Developmental milestones

What to look for in a child’s communication?

Every child develops at a different pace. Please use this information as an approximate guide only and consult your doctor or a Speech Pathologist if you have concerns.

Interaction – Social & Play skills

First 12 months:
  • Interested in people & people games (e.g. peek-a-boo, tickles)
  • Pulls and bangs toys
  • Protests when desired objects are removed
  • Shows delight when you reply to them
  • Responds to their name
12-24 months:
  • Asks for help (verbal and non-verbal)
  • Requests desired objects by pointing, vocalisations or single words
  • Enjoys putting small objects in and out of containers
  • Emerging pretend play (e.g. drinks from a toy cup)
24-36 months:
  • Parallel play
  • Plays meaningfully with toys (e.g. doll house, tea set) acting out daily experiences
  • Engages in sequences of play
  • Watches other children at play with interest and occasionally joins in briefly
36-48 months
  • Pretend play including invented people and dress-ups
  • Likes to help adults with domestic activities (e.g. shopping, gardening)
  • Understands taking turns as well as sharing
  • Listens eagerly to stories and demands favourites over and over
48-60 months
  • Shows sense of humour
  • Enjoys singing rhymes and jingles
  • Enjoys listening to stories and acting them out in detail
  • Understands the need for rules and fair play

The child’s ways (How’s) of communicating

First 12 months
  • Cries, smiles, uses facial expression, looks, turns their head, makes sounds, reaches, shakes or nods head, points, gestures and vocalises (babbling)
12-24 months:
  • Imitates what adults say
  • Combines gestures and vocalisation
  • Uses sounds that stand for words
  • Occasionally or frequently uses single words
  • Echolalia may present
24-36 months:
  • Combines 2 or more words at a time
  • Uses sentences (initially nouns and verbs)
  • Begins to use pronouns (e.g.

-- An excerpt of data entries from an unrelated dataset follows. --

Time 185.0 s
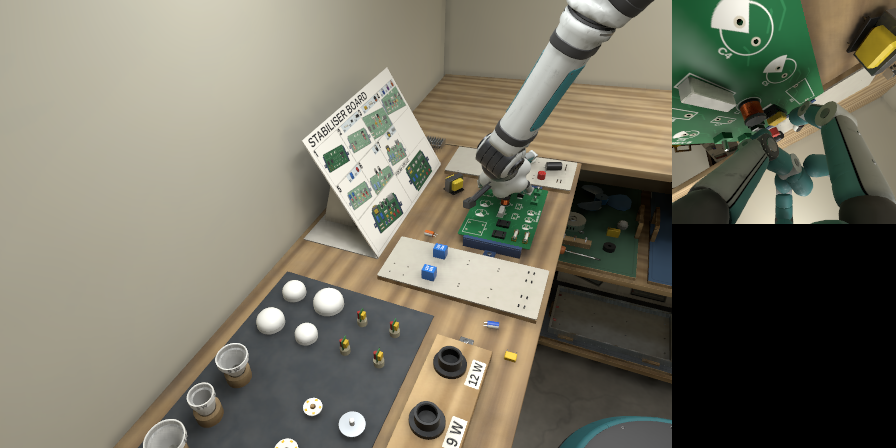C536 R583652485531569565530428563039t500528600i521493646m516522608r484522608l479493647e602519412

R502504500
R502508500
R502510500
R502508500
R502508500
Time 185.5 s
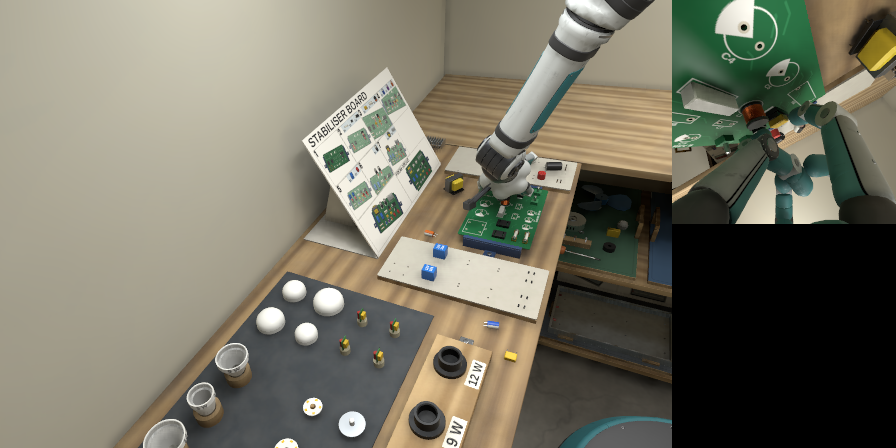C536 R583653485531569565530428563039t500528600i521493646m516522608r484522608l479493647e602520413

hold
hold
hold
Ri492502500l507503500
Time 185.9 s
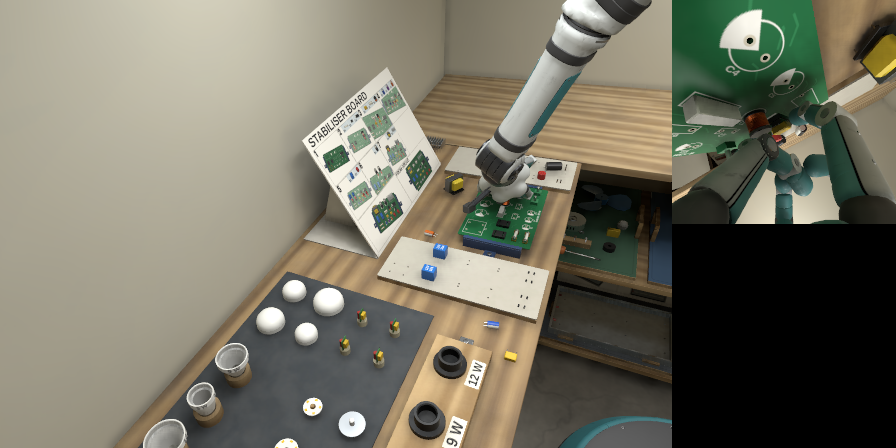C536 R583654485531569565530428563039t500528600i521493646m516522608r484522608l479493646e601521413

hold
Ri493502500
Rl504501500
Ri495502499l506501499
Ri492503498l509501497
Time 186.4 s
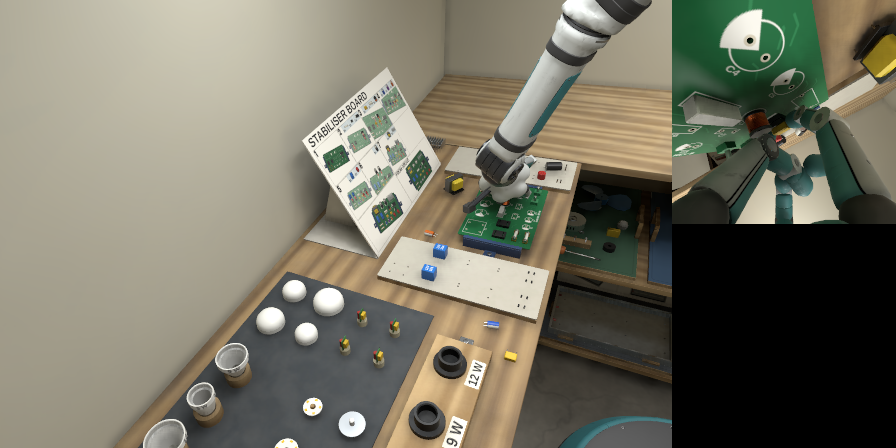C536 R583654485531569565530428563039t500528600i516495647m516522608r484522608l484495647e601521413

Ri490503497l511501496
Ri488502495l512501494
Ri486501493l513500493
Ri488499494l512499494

I, you, me)
  • Uses negation words (e.g. no, don’t)
  • Begins asking questions beginning “What?”, “Where?” and “Who?”
36-48 months
  • Uses 3 - 4 or more words in phrases/sentences
  • Begins asking questions beginning “Why?”, “When?” and “How?”
  • Exhibits multiple grammatical errors
  • Listens and tells long stories
48-60 months
  • Speaks fluently except some phonetic confusions
  • Defines concrete nouns by use
  • Constantly asks for meanings of abstract words

The child’s reasons (Why’s) of communicating

First 12 months
  • Protests, requests actions & objects, seeks attention, expresses feelings & interest
12-24 months
  • Shows something they are interested in
  • Imitates adult
  • Greets or says good-bye
  • Follows directions
24 months onwards
  • Labels or describes objects and people
  • Answers questions
  • Tells someone about what they are interested in
  • Asks questions


First 12 months
  • Recognises gestures and a few common words (e.g. up, bye)
  • Anticipates steps in daily routines
12-24 months
  • Follows simple directions (e.g. “Give it to me.”, “Throw the ball.”)
  • Points to some body parts
  • Understands “No” & “What” questions
  • Identifies familiar objects and hands them to adults when requested
24-36 months
  • Follows 2 part directions (e.g. “Get the book and put it on the table”.)
  • Understands “Where”, “Who” and “Whose” questions
  • Understands some prepositions (e.g. “in”, “on”, “under”)
36-48 months
  • Understands “Why” and “How” questions
  • Understands use of objects (e.g. “What do you use to drink water?”)
  • Understands descriptive concepts (e.g. big, wet)
48-60 months
  • Understands “When” questions
  • Understands long and complex sentences
  • Understands conjunctions, e.g. “so”, “because” and “if”

Paul, R. (2001). Language Disorders from Infancy through Adolescence: Assessment and Intervention (2nd Ed.). St Louis, Missouri: Mosby, Inc.
Sheridan, M. D. (1997). From Birth to Five Years: Children’s Developmental Progress. London: Routledge Ltd.